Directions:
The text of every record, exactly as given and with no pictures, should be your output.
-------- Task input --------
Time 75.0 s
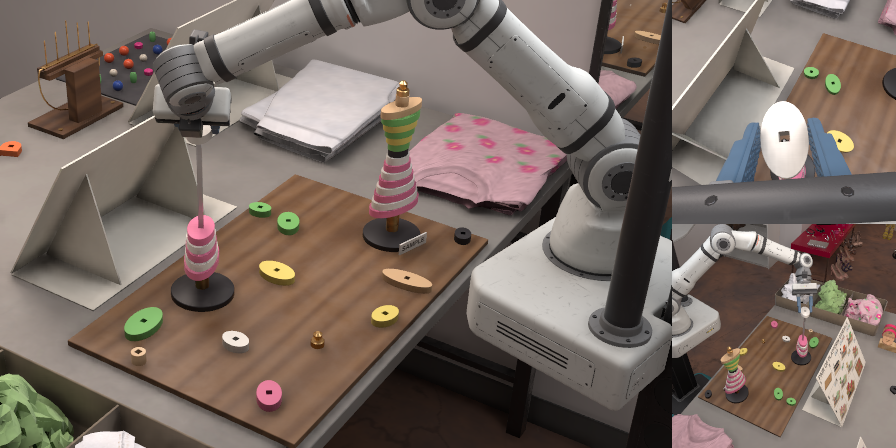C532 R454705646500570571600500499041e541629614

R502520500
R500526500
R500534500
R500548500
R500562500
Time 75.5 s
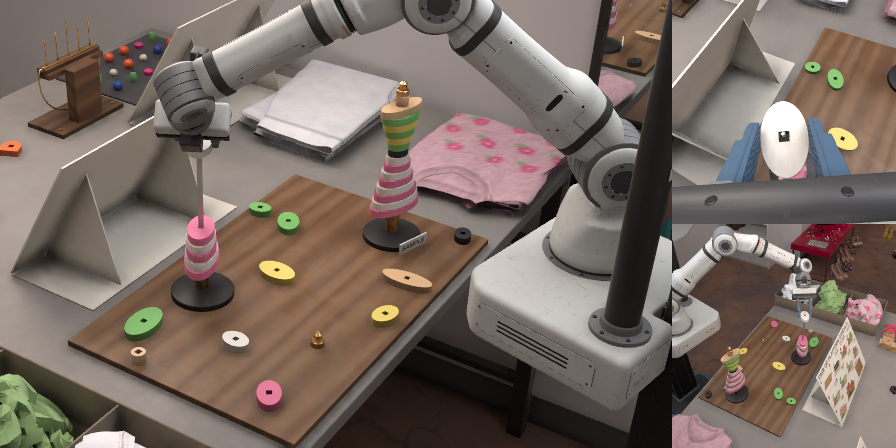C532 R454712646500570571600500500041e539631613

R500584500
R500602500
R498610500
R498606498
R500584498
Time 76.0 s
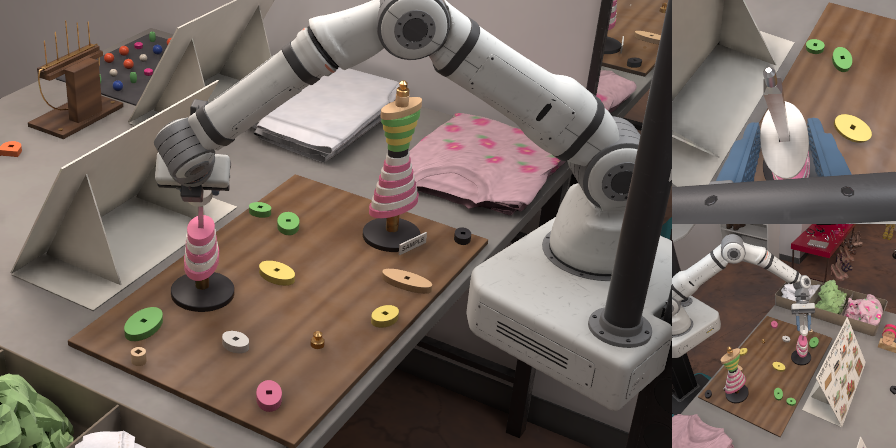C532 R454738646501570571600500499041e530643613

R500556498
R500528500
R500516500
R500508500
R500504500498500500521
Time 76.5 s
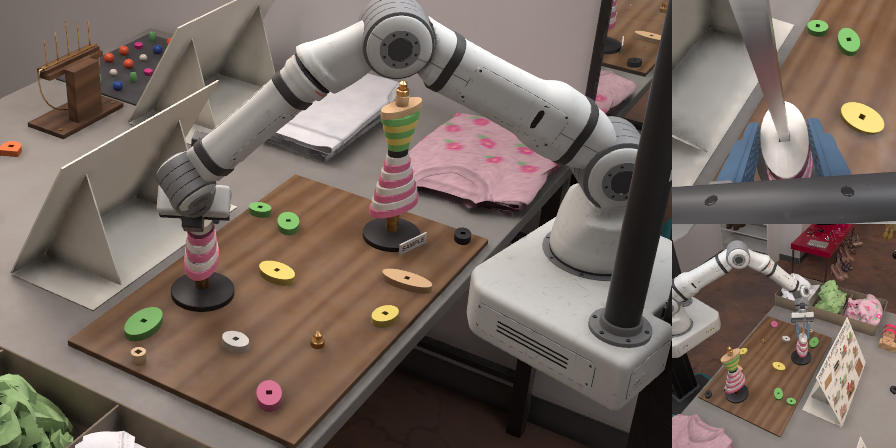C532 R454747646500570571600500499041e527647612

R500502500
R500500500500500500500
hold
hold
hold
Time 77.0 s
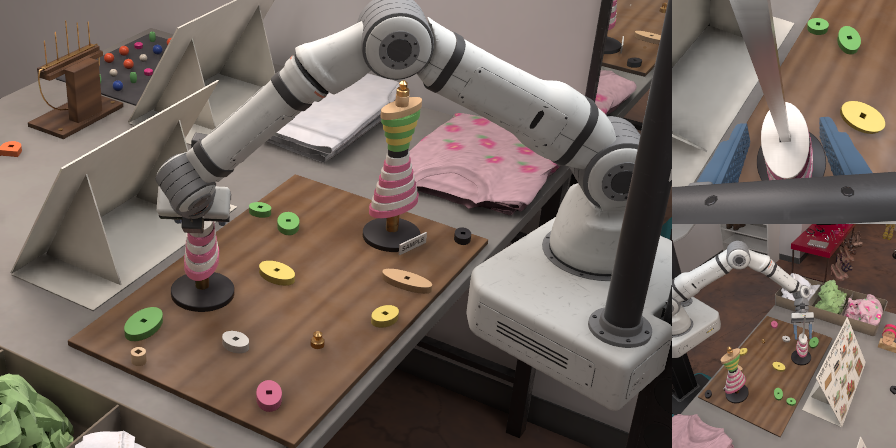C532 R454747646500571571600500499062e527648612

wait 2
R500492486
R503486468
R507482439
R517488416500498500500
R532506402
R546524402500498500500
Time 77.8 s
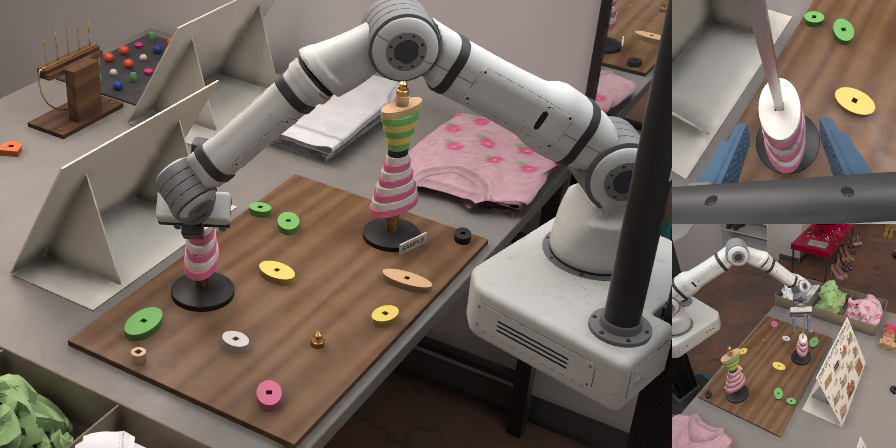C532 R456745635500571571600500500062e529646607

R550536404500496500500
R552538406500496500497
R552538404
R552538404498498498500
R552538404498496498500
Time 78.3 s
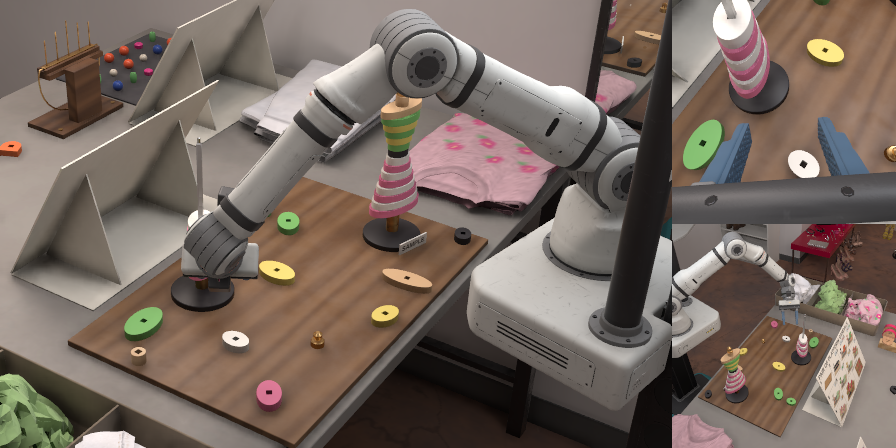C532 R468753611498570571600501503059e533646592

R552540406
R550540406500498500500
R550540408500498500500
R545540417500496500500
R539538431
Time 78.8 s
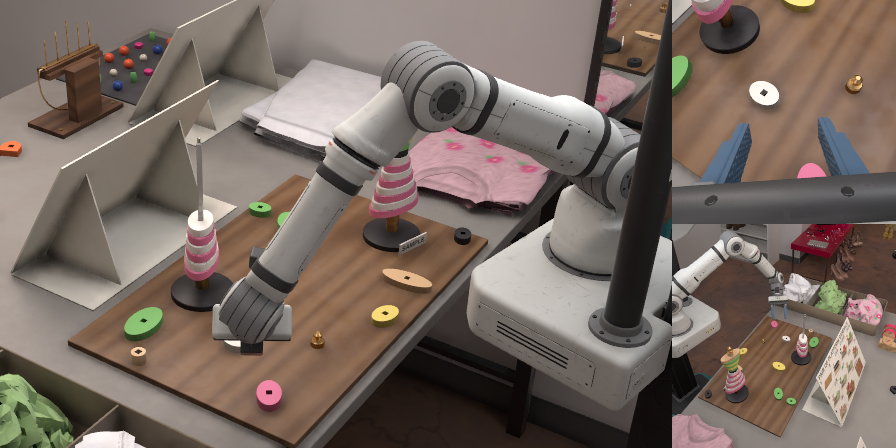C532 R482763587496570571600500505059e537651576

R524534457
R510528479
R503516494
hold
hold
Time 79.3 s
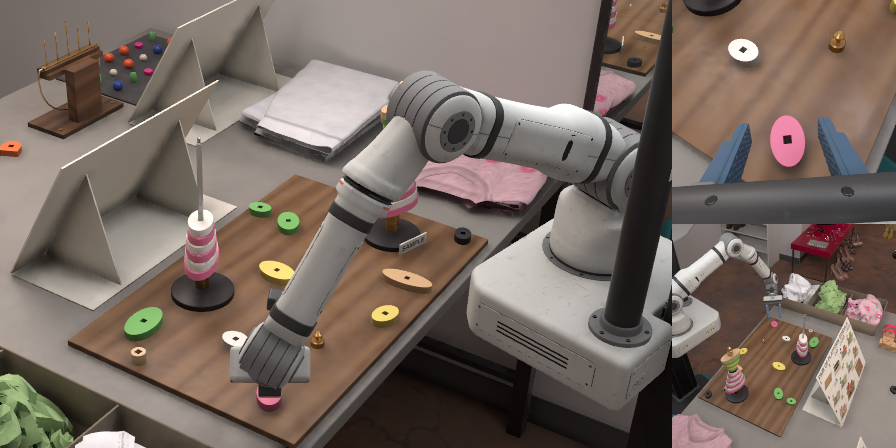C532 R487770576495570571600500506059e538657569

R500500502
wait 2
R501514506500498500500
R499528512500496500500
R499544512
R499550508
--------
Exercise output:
Time 75.0 s
C532 R454705646500570571600500499041e541629614

R502520500
R500526500
R500534500
R500548500
R500562500
Time 75.5 s
C532 R454712646500570571600500500041e539631613

R500584500
R500602500
R498610500
R498606498
R500584498
Time 76.0 s
C532 R454738646501570571600500499041e530643613

R500556498
R500528500
R500516500
R500508500
R500504500498500500521
Time 76.5 s
C532 R454747646500570571600500499041e527647612

R500502500
R500500500500500500500
hold
hold
hold
Time 77.0 s
C532 R454747646500571571600500499062e527648612

wait 2
R500492486
R503486468
R507482439
R517488416500498500500
R532506402
R546524402500498500500
Time 77.8 s
C532 R456745635500571571600500500062e529646607

R550536404500496500500
R552538406500496500497
R552538404
R552538404498498498500
R552538404498496498500
Time 78.3 s
C532 R468753611498570571600501503059e533646592

R552540406
R550540406500498500500
R550540408500498500500
R545540417500496500500
R539538431
Time 78.8 s
C532 R482763587496570571600500505059e537651576

R524534457
R510528479
R503516494
hold
hold
Time 79.3 s
C532 R487770576495570571600500506059e538657569

R500500502
wait 2
R501514506500498500500
R499528512500496500500
R499544512
R499550508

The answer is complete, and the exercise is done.